Elastic Cloud Enterprise 2.0 Comes With Deployment Control and Optimization Features

elasticsearchElasticsearch and Elastic Stack provider Elastic has released its Elastic Cloud Enterprise version 2.0. Elastic Cloud Enterprise was designed to provide a centralized and easy way to provision, manage, monitor and scale multiple Elastic Stack deployments, giving organizations the ability to control all their deployments from a single place.

Elastic Cloud Enterprise (ECE) 2.0 would elevate the control and administrative ease with many new features such as host tagging, customizable deployment templates including hot-warm architecture, automated index curation, and more.
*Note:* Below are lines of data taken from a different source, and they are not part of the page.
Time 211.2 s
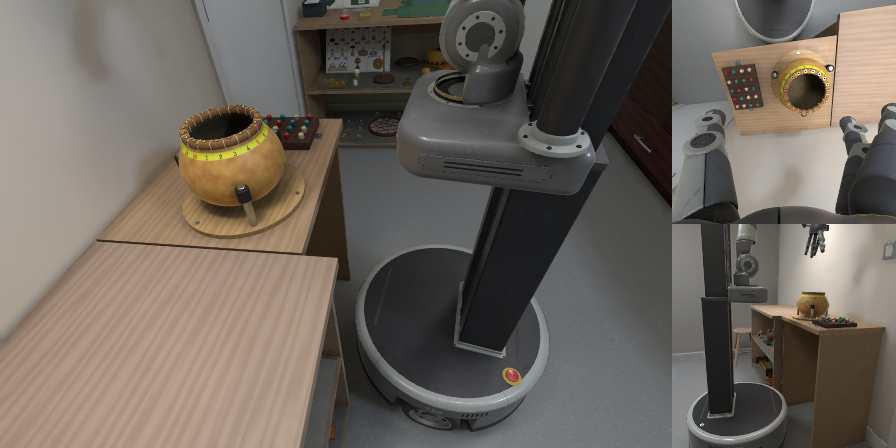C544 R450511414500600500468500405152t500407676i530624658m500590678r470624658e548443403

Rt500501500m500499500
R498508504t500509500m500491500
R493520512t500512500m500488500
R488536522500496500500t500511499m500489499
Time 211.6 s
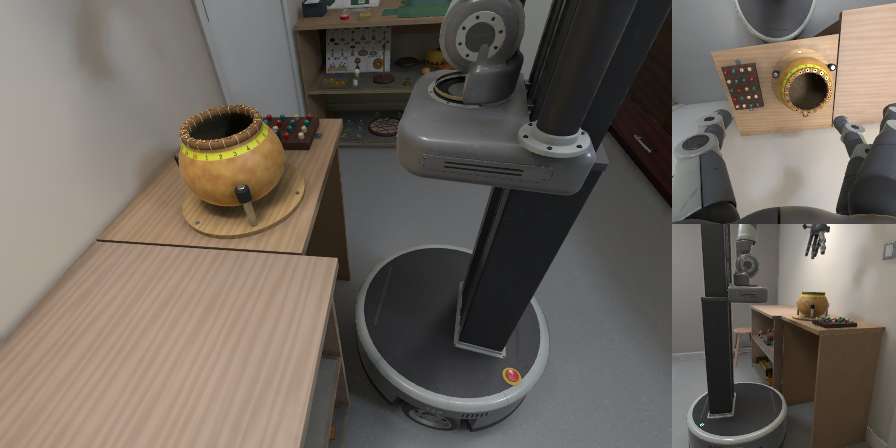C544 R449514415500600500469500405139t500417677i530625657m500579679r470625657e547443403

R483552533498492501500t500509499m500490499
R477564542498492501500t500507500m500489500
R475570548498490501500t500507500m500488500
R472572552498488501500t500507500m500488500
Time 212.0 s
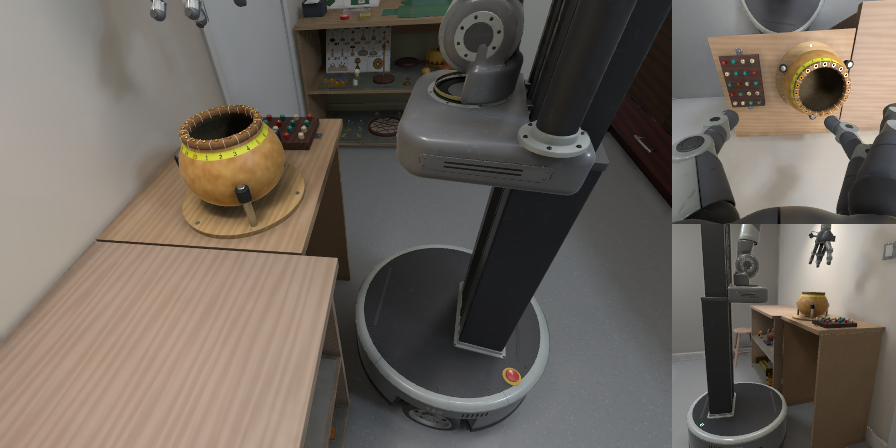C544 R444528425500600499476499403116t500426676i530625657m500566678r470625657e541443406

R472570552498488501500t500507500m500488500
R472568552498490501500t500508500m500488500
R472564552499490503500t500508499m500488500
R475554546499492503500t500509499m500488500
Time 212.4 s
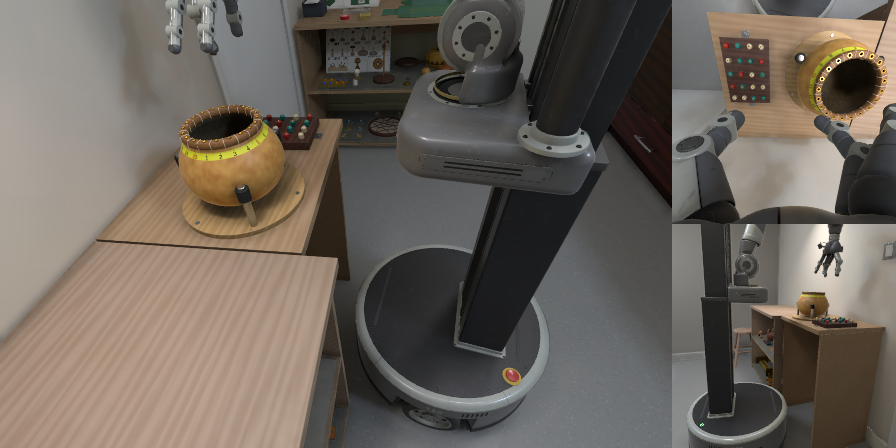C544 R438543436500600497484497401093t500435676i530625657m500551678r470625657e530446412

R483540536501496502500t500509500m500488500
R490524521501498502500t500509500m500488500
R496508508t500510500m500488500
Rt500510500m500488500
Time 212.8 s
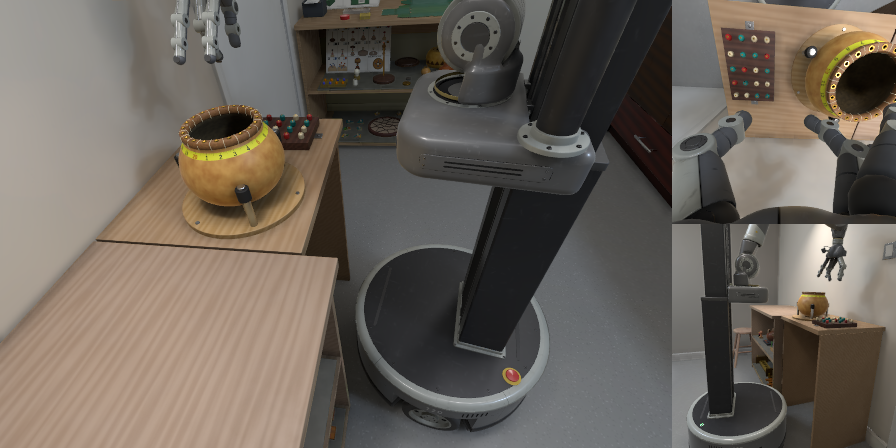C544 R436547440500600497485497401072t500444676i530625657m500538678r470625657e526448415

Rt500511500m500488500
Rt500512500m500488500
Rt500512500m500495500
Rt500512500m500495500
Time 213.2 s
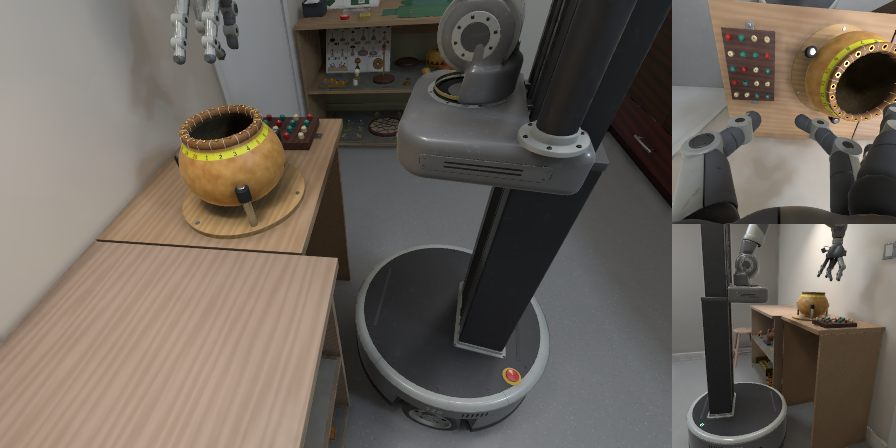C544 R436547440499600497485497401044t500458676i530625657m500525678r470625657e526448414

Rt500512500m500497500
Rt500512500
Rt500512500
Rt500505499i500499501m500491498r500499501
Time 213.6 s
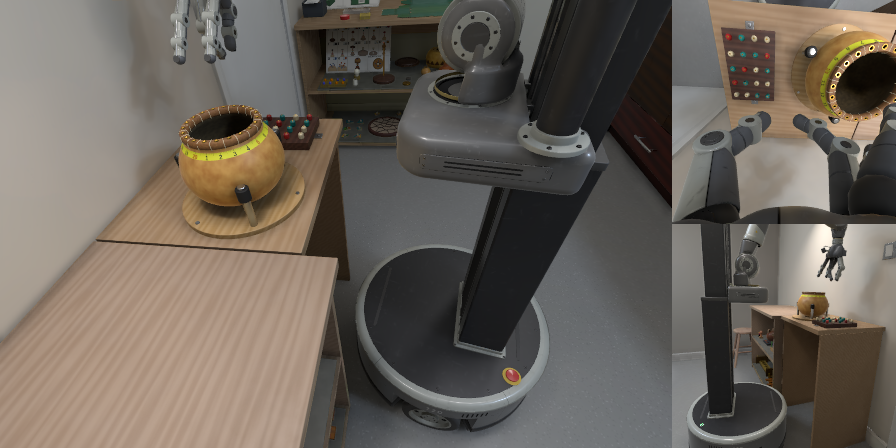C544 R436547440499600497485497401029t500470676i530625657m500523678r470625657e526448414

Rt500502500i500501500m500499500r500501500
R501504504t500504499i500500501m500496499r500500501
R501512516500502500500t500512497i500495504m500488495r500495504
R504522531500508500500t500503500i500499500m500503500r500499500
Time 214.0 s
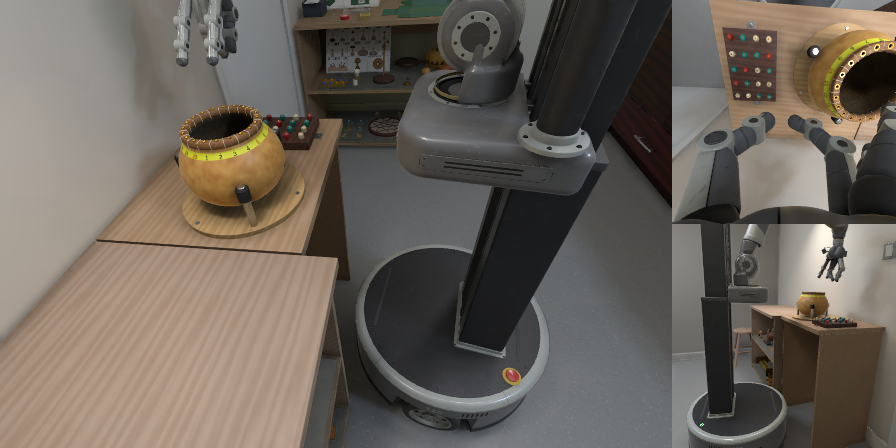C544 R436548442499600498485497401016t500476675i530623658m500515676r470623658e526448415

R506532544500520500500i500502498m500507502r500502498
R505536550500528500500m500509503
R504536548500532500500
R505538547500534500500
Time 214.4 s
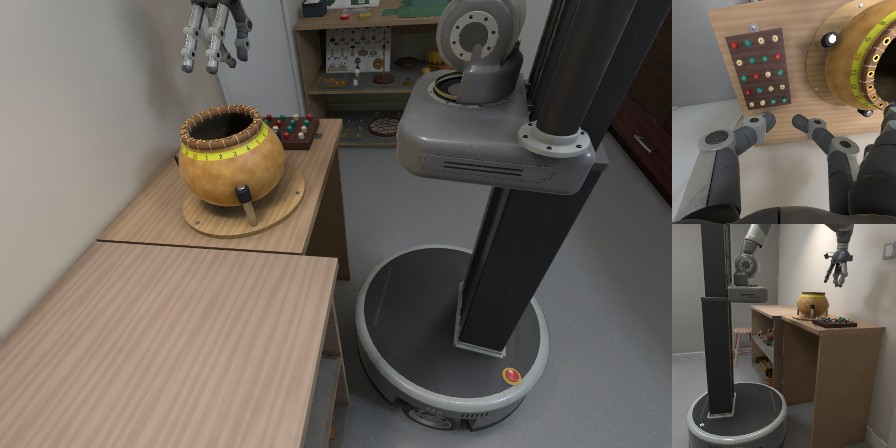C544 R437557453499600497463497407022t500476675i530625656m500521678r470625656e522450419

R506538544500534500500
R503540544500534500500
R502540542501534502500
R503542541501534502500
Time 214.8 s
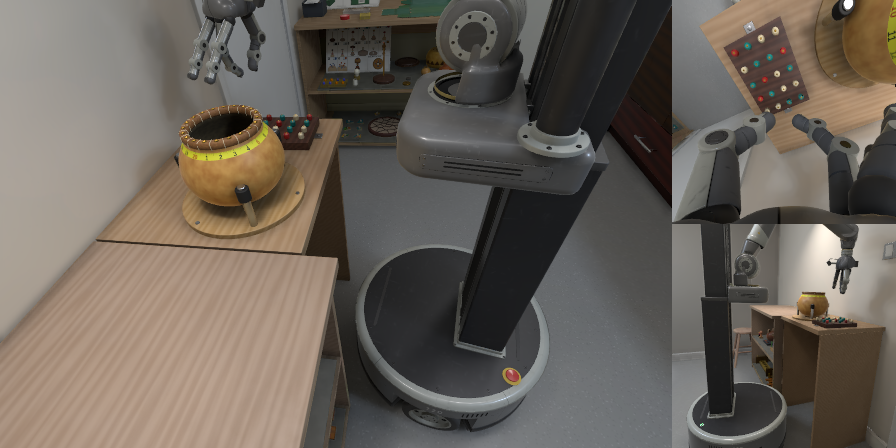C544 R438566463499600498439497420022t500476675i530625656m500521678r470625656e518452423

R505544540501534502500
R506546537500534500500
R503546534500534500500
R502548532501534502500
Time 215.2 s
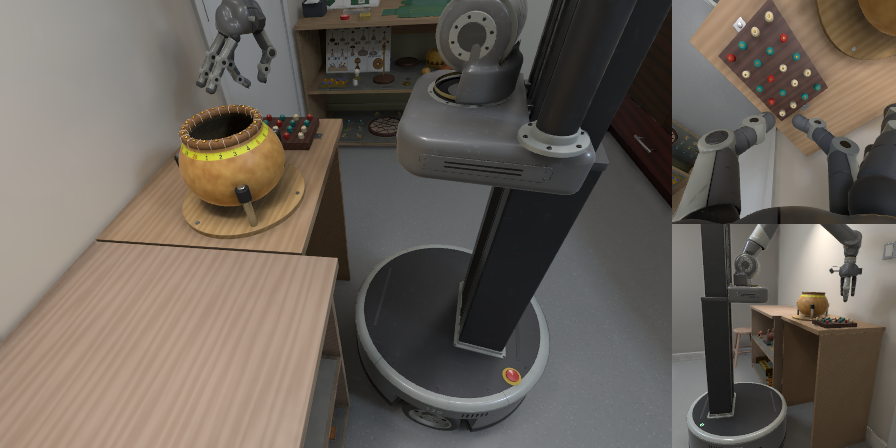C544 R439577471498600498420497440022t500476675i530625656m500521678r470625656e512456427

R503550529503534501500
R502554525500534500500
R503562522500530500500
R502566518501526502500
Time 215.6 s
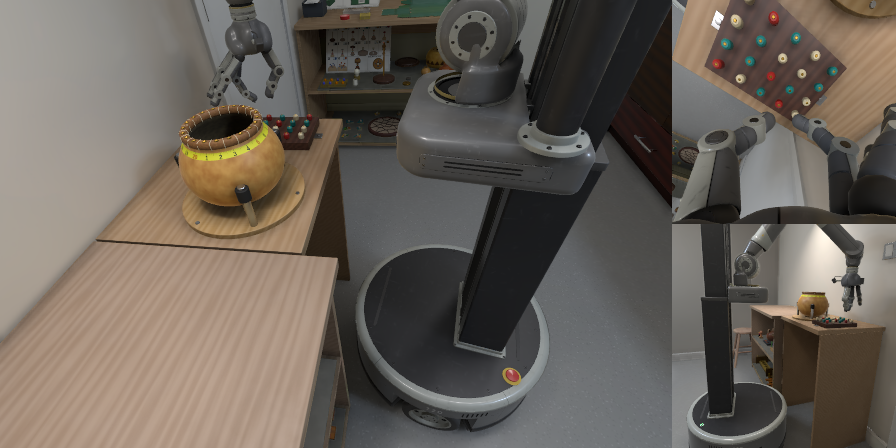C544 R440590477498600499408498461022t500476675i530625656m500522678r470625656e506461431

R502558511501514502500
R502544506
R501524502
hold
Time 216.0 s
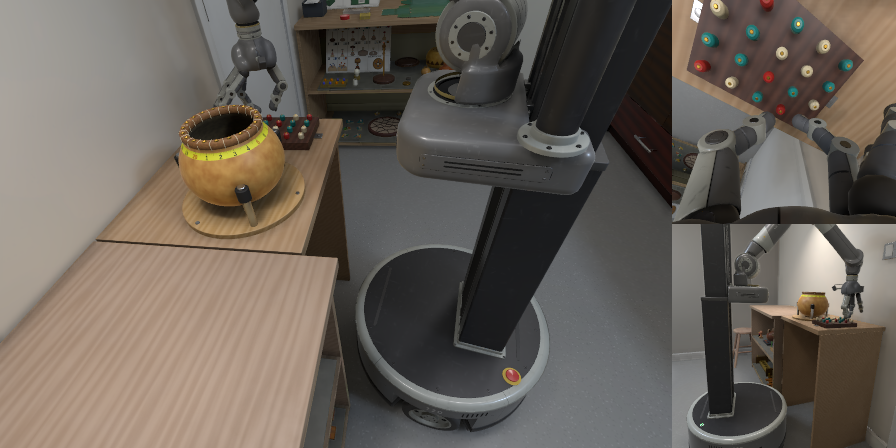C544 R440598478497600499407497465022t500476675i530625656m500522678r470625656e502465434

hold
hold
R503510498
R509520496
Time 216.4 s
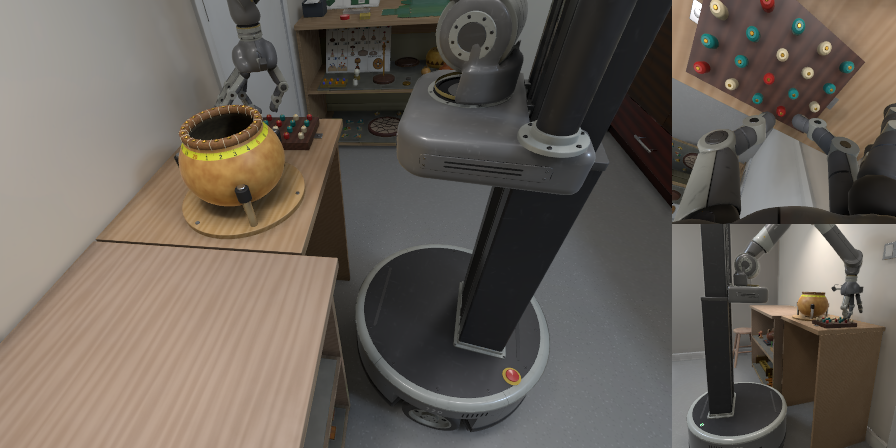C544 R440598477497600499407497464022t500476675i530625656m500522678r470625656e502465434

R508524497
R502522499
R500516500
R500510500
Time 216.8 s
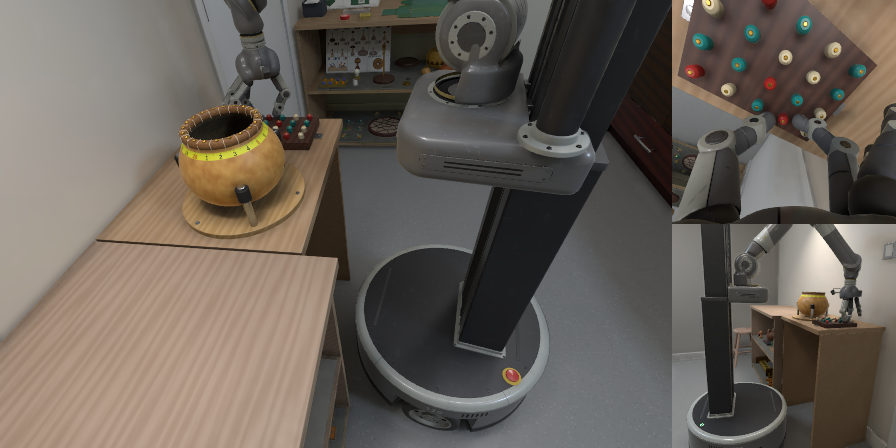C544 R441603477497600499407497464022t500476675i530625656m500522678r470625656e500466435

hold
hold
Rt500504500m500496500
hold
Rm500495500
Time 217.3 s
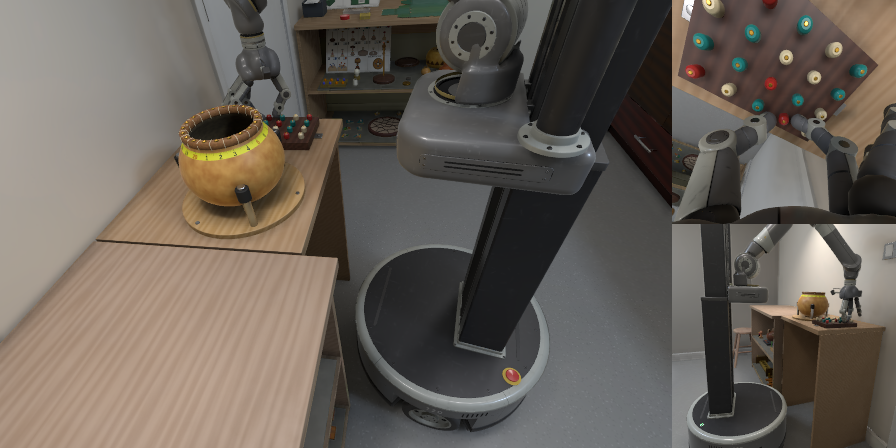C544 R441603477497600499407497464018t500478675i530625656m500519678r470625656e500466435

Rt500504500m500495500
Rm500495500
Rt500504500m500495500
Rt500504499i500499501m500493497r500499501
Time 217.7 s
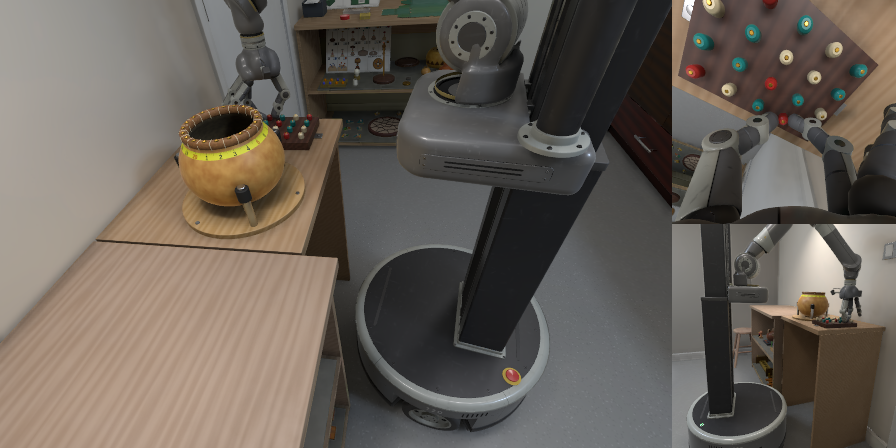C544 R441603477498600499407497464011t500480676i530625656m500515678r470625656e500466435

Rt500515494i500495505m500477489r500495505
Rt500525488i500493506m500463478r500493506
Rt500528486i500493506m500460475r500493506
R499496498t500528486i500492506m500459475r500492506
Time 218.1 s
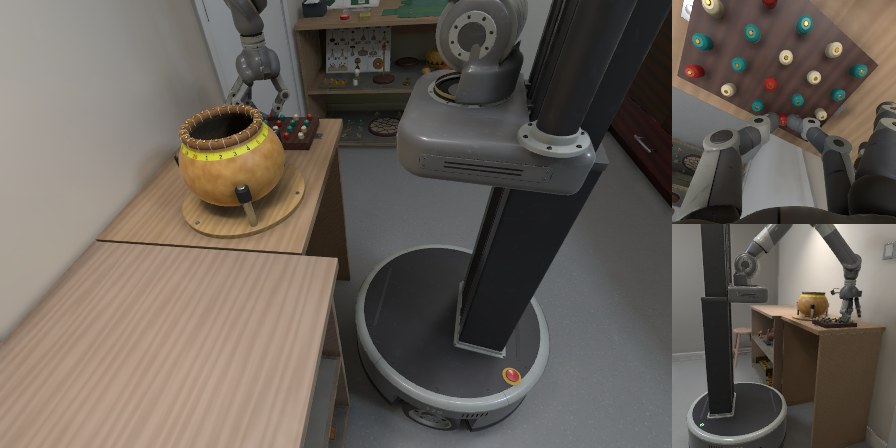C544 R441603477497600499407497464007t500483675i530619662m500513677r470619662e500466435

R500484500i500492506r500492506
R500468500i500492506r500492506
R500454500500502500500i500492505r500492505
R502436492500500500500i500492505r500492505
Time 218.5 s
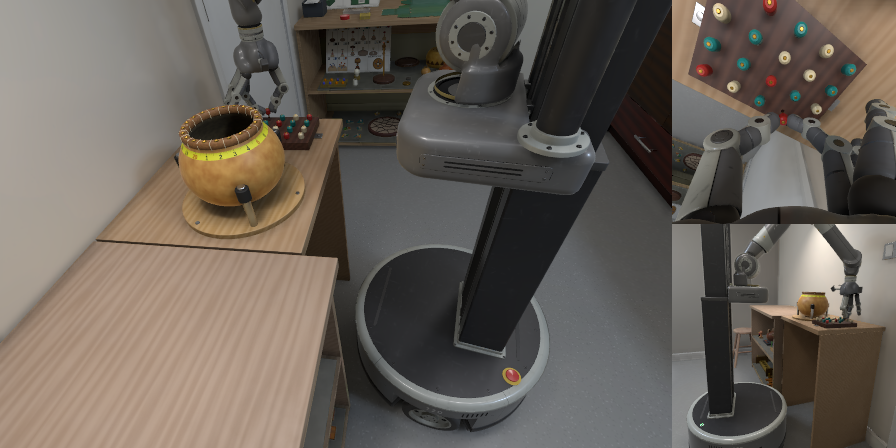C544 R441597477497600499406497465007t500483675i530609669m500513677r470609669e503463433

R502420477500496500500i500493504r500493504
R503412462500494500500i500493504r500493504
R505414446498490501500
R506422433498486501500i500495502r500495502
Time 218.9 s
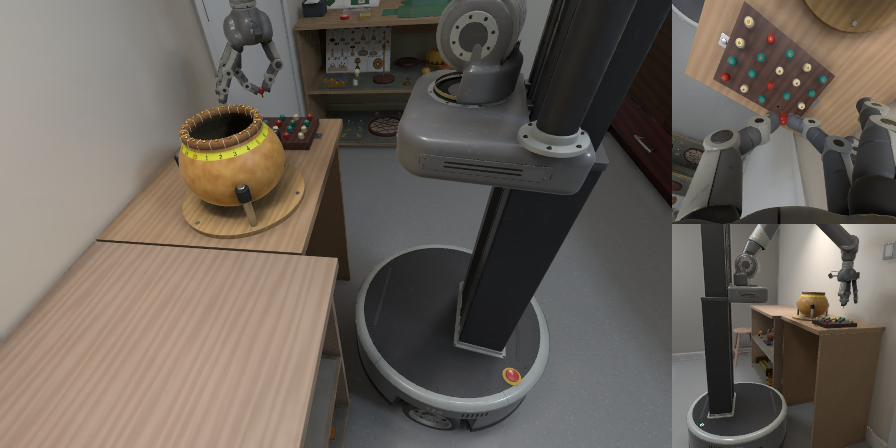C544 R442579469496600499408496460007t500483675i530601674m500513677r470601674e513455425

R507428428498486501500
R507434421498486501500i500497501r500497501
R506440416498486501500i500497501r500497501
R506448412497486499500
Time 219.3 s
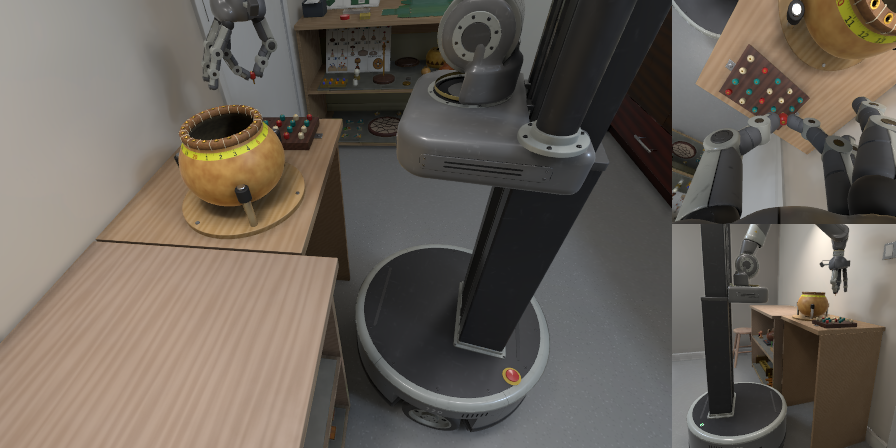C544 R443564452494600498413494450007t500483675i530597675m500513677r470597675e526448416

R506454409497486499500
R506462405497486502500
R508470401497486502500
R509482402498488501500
Consider an Elastic user starting with a single cluster servicing a single use case, such as centralized logging, and growing that use case over time. As the initial logging use case grows to multiple teams or divisions, ECE would enable a user to establish a centralized ‘logging as a service’ for their entire organization.

In addition, if an organization chooses to expand into new use cases like application or site search, APM, metrics, business analytics, and security analytics, Elastic Cloud Enterprise 2.0 would provide the foundation to manage all deployments, including multiple tenants, use cases, data sources and services with a single product aligned with the user’s IT, security, backup, and compliance policies and procedures.

Some of the new features and benefits of Elastic Cloud Enterprise (ECE) 2.0 include:

  • Deployment Control and Optimization – New host tagging and tag filtering features would help users control how deployments are mapped to their underlying hardware to optimize “for both performance and cost.”
  • Templated Architectures and Provisioning – ECE has new instance configuration and deployment templates for common architecture patterns to streamline and control how new clusters are structured and provisioned.
  • Hot-Warm Deployment Templates – ECE’s hot-warm deployment template and automated index curation would make it easy to deploy and scale hot-warm clusters, a common topology for time-series use cases like logging and metrics.
  • Anomaly Detection and Forecasting – ECE now comes with new dedicated machine learning nodes to let users “easily” add anomaly detection and forecasting capabilities to their Elasticsearch clusters.
  • SAML Security Authentication – Users have the option to secure Elasticsearch clusters launched via ECE with SAML authentication using their own preferred SAML identity provider.